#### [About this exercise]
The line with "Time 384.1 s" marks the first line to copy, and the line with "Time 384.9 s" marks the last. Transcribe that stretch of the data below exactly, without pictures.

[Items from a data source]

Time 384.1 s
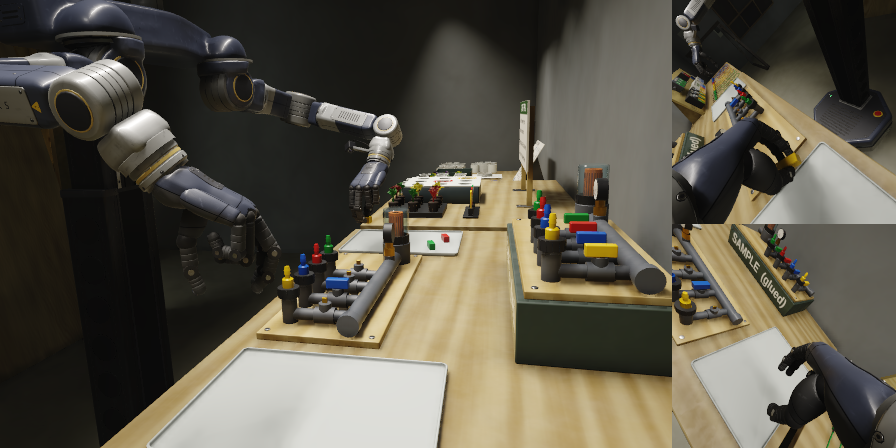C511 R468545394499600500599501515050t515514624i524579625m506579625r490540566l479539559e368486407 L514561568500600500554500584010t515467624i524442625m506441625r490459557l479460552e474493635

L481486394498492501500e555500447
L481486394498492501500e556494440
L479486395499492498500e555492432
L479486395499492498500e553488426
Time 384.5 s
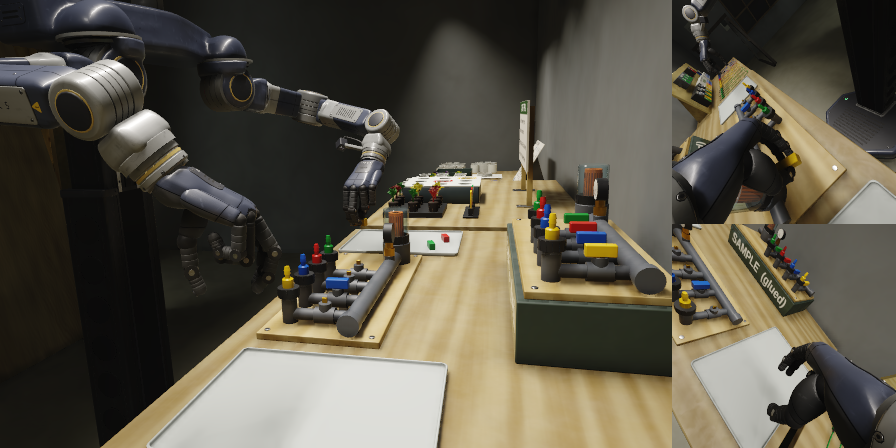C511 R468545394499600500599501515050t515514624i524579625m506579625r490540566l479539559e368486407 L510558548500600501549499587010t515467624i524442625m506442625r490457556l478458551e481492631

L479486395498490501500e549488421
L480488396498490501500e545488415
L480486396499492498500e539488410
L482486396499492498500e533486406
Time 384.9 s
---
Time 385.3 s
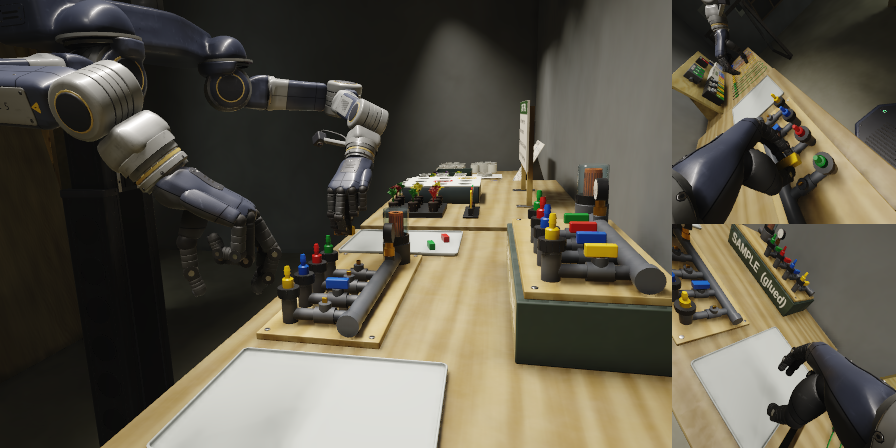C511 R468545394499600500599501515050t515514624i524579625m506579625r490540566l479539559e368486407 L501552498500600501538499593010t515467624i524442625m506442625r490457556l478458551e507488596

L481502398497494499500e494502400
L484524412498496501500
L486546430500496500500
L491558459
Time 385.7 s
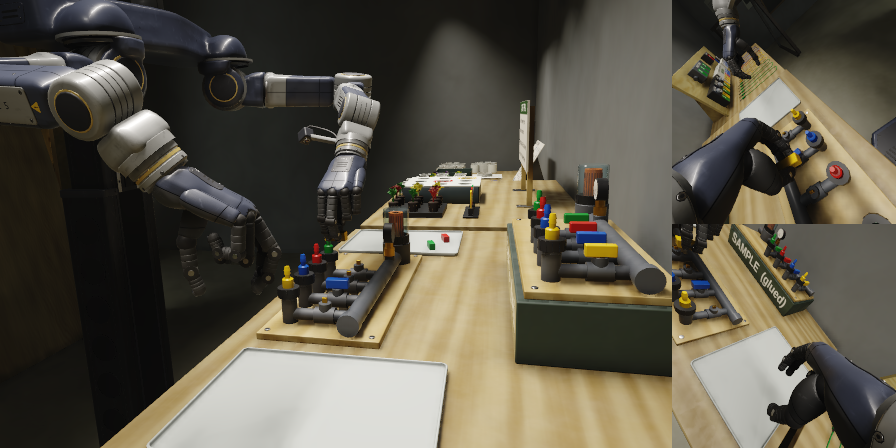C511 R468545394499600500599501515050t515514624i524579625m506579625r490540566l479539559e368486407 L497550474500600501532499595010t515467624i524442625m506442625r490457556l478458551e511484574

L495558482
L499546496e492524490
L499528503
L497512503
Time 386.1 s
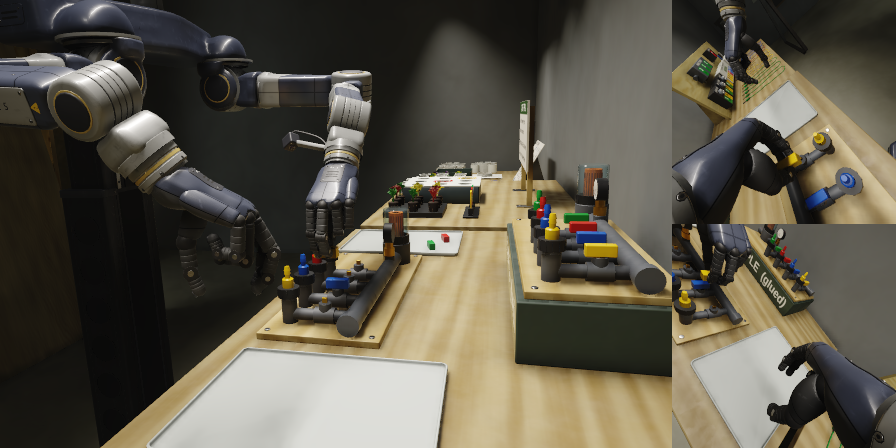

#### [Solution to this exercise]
Time 384.1 s
C511 R468545394499600500599501515050t515514624i524579625m506579625r490540566l479539559e368486407 L514561568500600500554500584010t515467624i524442625m506441625r490459557l479460552e474493635

L481486394498492501500e555500447
L481486394498492501500e556494440
L479486395499492498500e555492432
L479486395499492498500e553488426
Time 384.5 s
C511 R468545394499600500599501515050t515514624i524579625m506579625r490540566l479539559e368486407 L510558548500600501549499587010t515467624i524442625m506442625r490457556l478458551e481492631

L479486395498490501500e549488421
L480488396498490501500e545488415
L480486396499492498500e539488410
L482486396499492498500e533486406
Time 384.9 s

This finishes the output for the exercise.